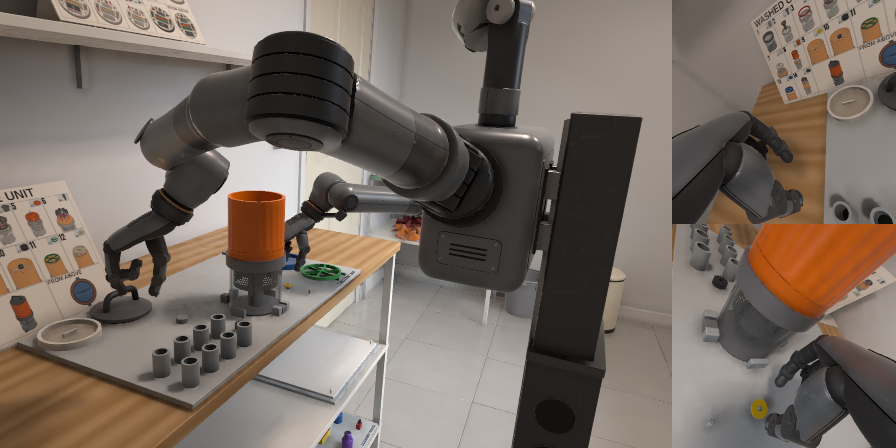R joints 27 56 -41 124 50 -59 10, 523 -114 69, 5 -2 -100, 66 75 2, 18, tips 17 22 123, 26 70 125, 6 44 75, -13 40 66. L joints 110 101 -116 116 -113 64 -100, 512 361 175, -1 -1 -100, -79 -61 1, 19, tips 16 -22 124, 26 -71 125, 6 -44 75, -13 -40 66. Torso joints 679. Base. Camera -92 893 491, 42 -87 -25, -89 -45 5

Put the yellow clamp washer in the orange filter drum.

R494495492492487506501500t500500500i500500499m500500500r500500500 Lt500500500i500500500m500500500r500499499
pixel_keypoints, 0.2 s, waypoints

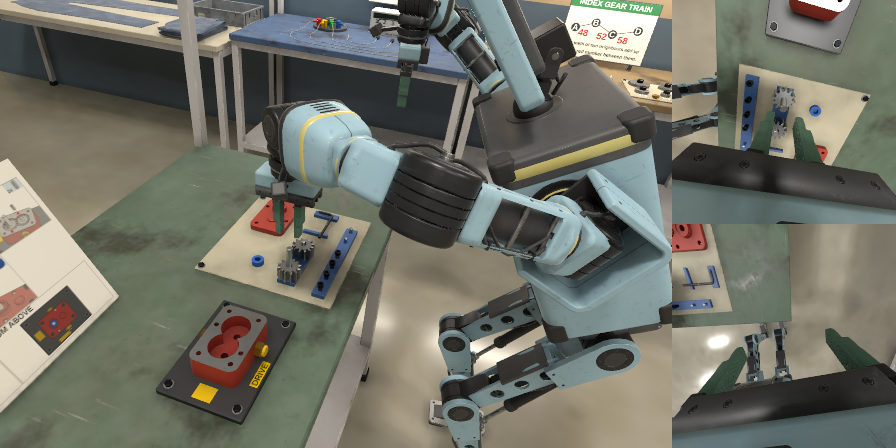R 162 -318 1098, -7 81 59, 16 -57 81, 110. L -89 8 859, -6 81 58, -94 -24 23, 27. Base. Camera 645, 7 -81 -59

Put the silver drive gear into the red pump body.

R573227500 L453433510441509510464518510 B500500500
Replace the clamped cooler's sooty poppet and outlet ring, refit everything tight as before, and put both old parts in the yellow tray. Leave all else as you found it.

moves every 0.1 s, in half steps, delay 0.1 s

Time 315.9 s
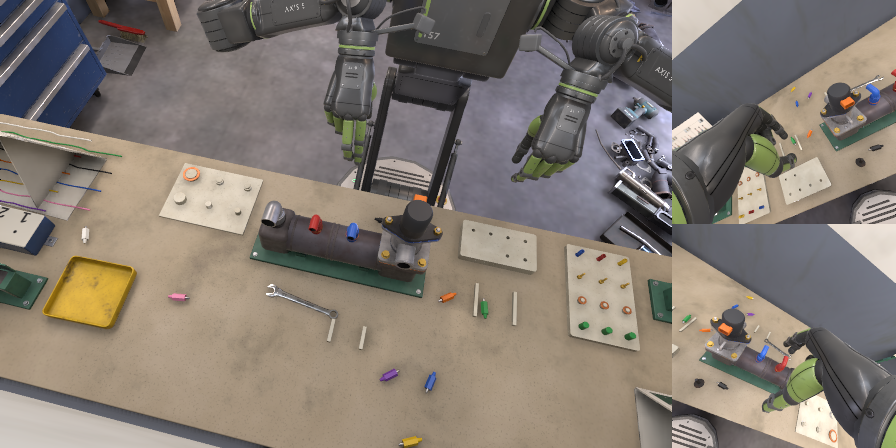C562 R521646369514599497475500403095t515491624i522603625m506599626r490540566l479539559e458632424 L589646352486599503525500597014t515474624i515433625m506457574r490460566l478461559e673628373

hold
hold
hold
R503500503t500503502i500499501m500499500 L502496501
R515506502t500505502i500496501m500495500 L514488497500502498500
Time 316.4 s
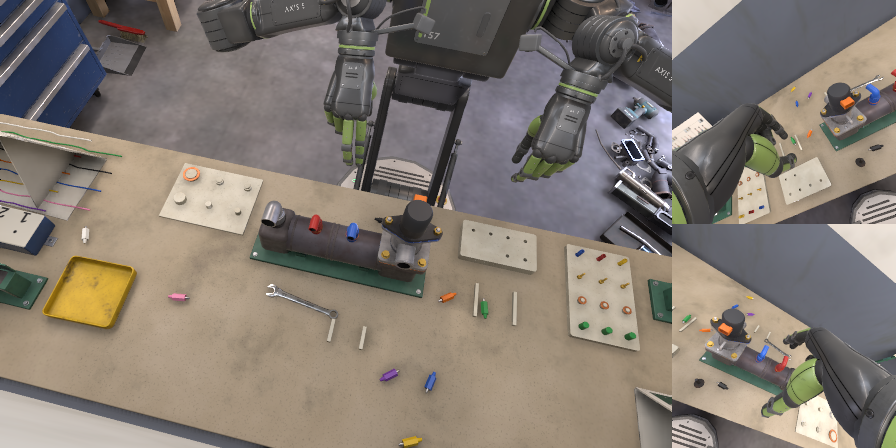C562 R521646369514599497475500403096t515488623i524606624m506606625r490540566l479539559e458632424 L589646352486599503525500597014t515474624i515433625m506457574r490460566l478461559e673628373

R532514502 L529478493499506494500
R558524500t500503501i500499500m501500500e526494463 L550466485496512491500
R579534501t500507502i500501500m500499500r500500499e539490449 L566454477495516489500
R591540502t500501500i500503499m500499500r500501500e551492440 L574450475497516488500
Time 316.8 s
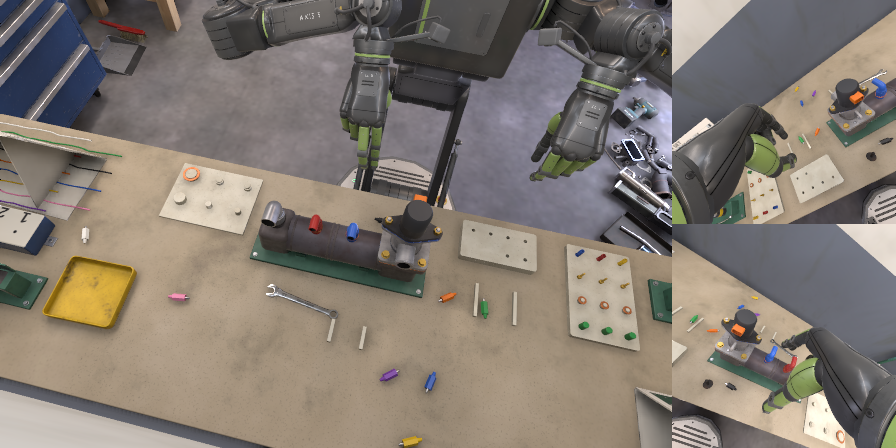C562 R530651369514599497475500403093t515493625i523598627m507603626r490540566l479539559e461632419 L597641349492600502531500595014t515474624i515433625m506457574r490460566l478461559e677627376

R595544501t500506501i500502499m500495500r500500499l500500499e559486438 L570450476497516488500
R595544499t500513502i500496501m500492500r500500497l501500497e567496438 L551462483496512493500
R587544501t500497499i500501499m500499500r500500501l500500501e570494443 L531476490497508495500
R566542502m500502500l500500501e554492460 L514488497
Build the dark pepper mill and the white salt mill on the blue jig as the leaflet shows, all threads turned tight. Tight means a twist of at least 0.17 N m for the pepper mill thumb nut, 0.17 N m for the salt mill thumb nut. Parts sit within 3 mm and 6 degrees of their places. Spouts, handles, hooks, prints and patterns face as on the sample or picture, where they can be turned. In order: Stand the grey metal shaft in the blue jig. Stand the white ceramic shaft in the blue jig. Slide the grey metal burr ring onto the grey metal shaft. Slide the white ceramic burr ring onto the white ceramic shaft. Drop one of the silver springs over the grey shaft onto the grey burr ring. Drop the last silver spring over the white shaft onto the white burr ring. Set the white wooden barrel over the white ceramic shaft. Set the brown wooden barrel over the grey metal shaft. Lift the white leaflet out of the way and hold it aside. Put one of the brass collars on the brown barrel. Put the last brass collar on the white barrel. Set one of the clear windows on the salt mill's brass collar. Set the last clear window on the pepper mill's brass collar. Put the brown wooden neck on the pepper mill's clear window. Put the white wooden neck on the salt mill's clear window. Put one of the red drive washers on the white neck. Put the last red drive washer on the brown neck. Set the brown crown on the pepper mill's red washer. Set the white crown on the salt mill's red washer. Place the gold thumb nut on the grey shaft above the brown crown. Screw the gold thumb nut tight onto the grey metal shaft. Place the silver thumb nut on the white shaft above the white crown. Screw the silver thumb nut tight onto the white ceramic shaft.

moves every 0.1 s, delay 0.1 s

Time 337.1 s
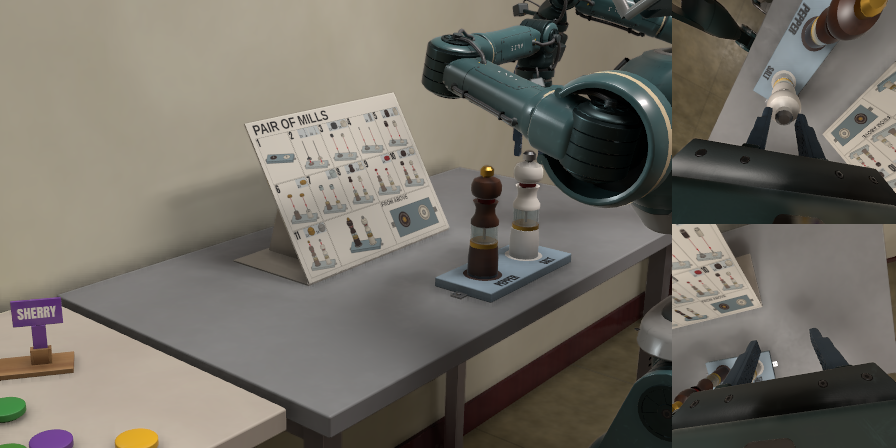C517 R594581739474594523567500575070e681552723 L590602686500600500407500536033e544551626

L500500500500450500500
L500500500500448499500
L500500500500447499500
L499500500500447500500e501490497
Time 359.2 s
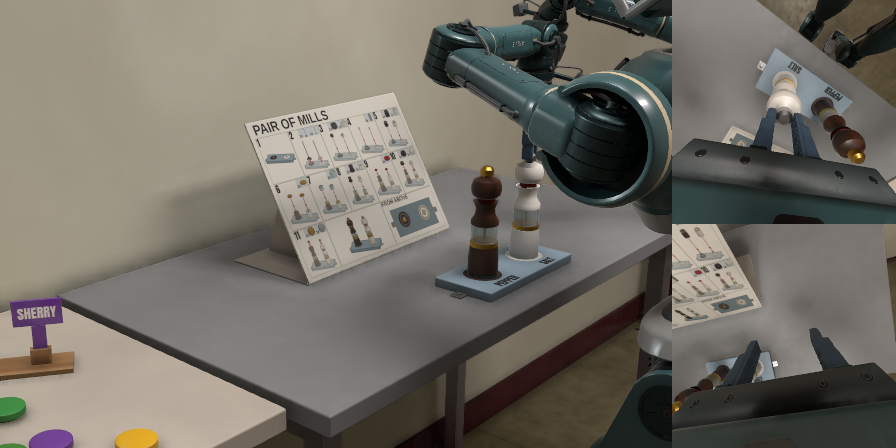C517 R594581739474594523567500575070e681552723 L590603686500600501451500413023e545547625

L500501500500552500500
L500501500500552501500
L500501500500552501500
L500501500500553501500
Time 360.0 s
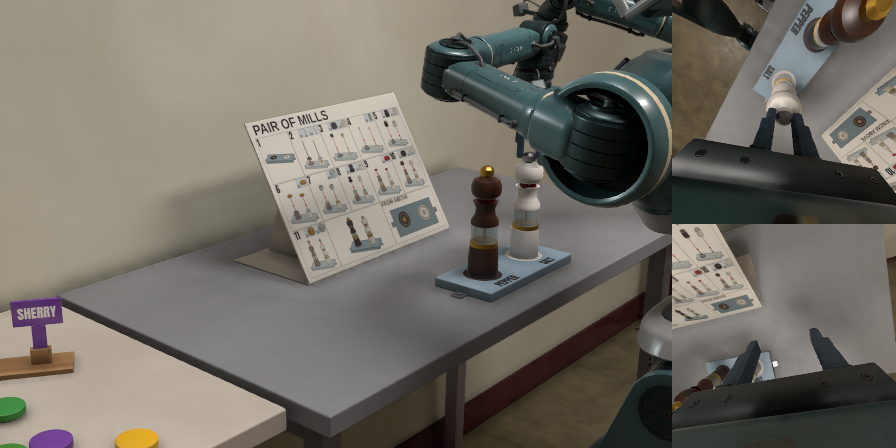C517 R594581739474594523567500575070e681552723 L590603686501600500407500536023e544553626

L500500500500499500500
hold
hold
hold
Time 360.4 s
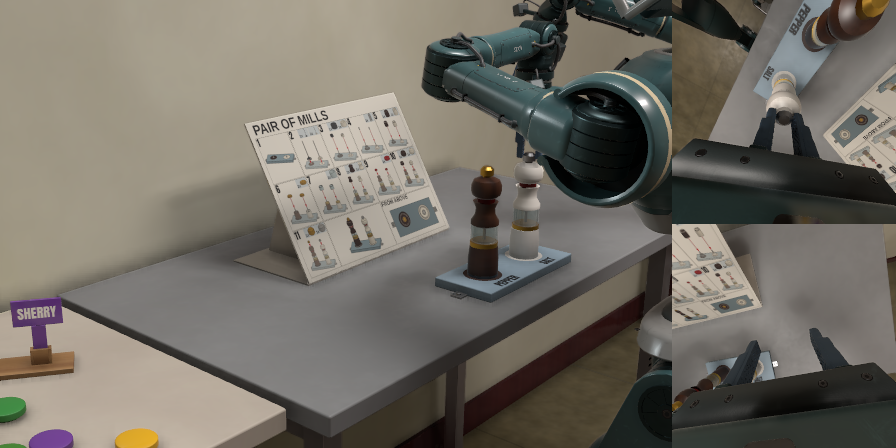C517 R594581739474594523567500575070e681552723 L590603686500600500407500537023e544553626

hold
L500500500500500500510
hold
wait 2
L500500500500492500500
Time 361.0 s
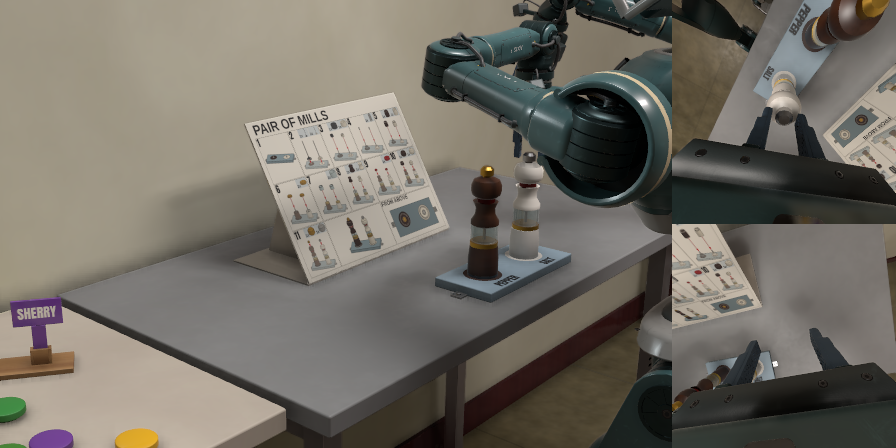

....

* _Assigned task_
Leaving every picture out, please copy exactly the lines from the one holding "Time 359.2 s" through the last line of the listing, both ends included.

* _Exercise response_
Time 359.2 s
C517 R594581739474594523567500575070e681552723 L590603686500600501451500413023e545547625

L500501500500552500500
L500501500500552501500
L500501500500552501500
L500501500500553501500
Time 360.0 s
C517 R594581739474594523567500575070e681552723 L590603686501600500407500536023e544553626

L500500500500499500500
hold
hold
hold
Time 360.4 s
C517 R594581739474594523567500575070e681552723 L590603686500600500407500537023e544553626

hold
L500500500500500500510
hold
wait 2
L500500500500492500500
Time 361.0 s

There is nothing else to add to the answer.